Images of blots that were cropped for presentation in Figure 6, Figure 6—figure supplement 2, Figure 7 and Figure 8—figure supplement 1 are shown. The portions of the blots that were shown in the indicated figures are outlined by a red dashed box. Molecular weight markers are shown in kDa. (A) Full blots for Figure 6C and Figure 6D. Primary murine B cells were pre-treated with CK-689 (lanes 1–5) or CK-666 (lanes 6–10) for 1 hr then stimulated with COS-7 APCs expressing anti-Ig $κ$ (left) or with soluble anti-Ig $κ$ (right) for 0, 3, 5, 15 or 30 min. The upper blots were probed with anti-pCD79 antibodies and the lower blots with anti-CD79a antibodies. (B) Full blots for Figure 6—figure supplement 2, an additional independent experiment carried out as in (A). (C) Full blots for Figure 7A. Primary murine splenic B cells were treated with DMSO (lane 1), CK-689 (lane 2), CK-666 (lane 3) for 1 hr, or stimulated with anti-Ig $κ$ antibodies for 5 min (lane 4).

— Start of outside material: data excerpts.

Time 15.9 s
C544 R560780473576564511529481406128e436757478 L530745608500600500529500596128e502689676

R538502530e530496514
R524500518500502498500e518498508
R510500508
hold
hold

The blots were probed with anti-pAkt plus anti-pERK antibodies (upper blot) or with anti-ERK plus anti-Akt antibodies (lower blot). (D) Full blots for Figure 8—figure supplement 1B. Primary murine B cells were pre-treated with CK-689 (lanes 1–5) or CK-666 (lanes 6–10) for 1 hr then stimulated with soluble anti-IgΚ for 0, 3, 5, 15 or 30 min. The left blot was probed with anti-pCD19 antibodies and the right blot with anti-CD79a antibodies as a loading control.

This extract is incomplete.